Protein S, a calcium-binding spore coat protein from the soil bacterium Myxococcus xanthus, belongs to a group of structurally related proteins, the betagamma-crystallin superfamily. Common features of this protein family are the Greek-key structural motif or crystallin fold, and the fact that all members are extremely stable long term. To investigate the correlation between the stability and Greek-key topology, protein S was cloned, expressed in Escherichia coli and purified to homogeneity. Ca2+ binding influences the native tertiary structure of protein S, whereas the secondary structure remains unaffected as shown by spectroscopic methods. Ca2+ ions enhance the conformational stability of protein S significantly.
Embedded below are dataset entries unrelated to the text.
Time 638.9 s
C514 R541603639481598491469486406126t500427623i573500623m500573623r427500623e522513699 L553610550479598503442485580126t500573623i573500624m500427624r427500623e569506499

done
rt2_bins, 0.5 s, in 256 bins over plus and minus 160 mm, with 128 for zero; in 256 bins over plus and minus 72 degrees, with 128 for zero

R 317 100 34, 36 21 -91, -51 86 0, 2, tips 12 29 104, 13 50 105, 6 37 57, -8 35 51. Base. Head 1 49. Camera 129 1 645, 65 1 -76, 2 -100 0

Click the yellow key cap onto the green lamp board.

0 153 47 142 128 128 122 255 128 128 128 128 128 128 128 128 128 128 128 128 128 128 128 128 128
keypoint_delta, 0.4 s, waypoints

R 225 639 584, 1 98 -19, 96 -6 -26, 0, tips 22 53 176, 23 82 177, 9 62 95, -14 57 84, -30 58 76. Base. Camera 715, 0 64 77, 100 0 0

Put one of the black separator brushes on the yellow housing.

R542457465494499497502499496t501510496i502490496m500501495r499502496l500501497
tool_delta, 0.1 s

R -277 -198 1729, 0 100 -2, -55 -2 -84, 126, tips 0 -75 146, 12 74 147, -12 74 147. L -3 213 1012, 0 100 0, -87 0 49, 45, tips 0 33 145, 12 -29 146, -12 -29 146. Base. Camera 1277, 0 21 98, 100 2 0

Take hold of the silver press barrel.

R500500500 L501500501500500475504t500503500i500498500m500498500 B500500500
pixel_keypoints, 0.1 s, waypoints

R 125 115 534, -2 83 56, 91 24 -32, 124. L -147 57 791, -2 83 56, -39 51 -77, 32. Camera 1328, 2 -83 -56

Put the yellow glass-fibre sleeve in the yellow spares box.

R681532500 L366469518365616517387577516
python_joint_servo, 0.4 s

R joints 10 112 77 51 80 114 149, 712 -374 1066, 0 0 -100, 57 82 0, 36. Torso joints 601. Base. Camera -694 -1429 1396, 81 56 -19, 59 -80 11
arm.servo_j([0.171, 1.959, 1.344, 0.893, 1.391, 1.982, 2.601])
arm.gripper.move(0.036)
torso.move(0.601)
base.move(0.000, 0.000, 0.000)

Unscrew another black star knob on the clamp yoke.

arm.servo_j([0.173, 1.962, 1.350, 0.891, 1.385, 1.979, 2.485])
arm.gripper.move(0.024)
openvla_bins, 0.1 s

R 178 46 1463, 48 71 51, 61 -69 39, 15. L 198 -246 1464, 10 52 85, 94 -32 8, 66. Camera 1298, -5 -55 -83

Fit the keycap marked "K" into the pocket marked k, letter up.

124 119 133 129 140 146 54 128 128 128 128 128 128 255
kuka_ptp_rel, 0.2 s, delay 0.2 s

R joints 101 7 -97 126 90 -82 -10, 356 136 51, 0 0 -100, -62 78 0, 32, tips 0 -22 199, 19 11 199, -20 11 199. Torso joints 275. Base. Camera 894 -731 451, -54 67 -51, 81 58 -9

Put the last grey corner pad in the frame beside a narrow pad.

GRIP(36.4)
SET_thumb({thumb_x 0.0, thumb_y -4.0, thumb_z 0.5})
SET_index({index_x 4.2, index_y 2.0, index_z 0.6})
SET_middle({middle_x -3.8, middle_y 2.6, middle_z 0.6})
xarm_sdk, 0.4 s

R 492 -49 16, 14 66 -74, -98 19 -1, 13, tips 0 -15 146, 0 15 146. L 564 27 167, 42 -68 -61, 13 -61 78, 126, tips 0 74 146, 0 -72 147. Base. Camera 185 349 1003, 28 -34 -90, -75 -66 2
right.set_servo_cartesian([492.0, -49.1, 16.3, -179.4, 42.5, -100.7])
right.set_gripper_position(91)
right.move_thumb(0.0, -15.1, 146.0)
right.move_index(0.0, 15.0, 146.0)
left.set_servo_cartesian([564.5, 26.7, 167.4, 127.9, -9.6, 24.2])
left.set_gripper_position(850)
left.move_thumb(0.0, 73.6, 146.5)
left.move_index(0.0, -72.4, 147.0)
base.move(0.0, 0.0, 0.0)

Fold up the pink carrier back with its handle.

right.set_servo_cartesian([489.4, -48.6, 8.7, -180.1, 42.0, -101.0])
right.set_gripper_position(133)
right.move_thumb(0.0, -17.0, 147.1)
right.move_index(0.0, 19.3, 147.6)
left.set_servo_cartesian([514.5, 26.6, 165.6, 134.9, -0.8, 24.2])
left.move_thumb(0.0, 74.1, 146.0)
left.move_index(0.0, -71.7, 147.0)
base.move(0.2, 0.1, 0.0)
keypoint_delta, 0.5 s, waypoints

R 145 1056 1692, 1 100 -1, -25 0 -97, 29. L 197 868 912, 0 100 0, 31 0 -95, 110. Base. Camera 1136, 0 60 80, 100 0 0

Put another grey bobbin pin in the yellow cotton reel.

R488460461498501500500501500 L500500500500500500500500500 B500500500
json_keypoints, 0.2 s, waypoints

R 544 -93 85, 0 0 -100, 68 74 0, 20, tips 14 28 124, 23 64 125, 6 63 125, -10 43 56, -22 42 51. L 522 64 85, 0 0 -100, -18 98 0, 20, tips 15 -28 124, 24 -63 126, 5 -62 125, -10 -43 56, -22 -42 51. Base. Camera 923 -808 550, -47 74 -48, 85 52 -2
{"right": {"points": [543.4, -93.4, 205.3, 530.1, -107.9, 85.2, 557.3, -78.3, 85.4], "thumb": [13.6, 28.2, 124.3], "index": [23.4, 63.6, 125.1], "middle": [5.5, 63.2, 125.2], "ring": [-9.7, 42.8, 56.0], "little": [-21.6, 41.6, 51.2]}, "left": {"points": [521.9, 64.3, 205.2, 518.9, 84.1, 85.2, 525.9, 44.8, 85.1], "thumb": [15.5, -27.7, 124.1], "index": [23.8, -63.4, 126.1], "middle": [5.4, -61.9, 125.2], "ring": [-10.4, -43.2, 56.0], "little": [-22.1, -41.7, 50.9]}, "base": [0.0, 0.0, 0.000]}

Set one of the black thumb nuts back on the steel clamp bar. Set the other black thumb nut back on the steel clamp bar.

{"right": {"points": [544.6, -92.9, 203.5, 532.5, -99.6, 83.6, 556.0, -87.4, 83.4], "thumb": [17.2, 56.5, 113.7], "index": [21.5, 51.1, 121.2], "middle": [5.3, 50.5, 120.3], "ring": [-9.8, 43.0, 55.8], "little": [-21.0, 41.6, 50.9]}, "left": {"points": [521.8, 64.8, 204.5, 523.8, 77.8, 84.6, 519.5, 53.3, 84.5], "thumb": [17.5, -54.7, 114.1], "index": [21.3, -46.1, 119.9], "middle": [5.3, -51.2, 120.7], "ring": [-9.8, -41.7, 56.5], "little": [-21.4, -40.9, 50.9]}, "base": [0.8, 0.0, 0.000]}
The midpoints of urea and guanidinium chloride-induced transitions show a difference of 1.4 M and 0.5 M denaturant, respectively, in the absence and in the presence of calcium. An equilibrium intermediate indicating independent domain folding can be detected at pH 2. In addition, thermal denaturation shows a clear deviation from the two-state model of folding, again with a strong stabilisation by Ca2+ ions. Temperature and denaturant-induced equilibrium transitions are fully reversible. Our data implicate a different strategy for achieving the high stability required for the biological function compared with the structurally related lens crystallins.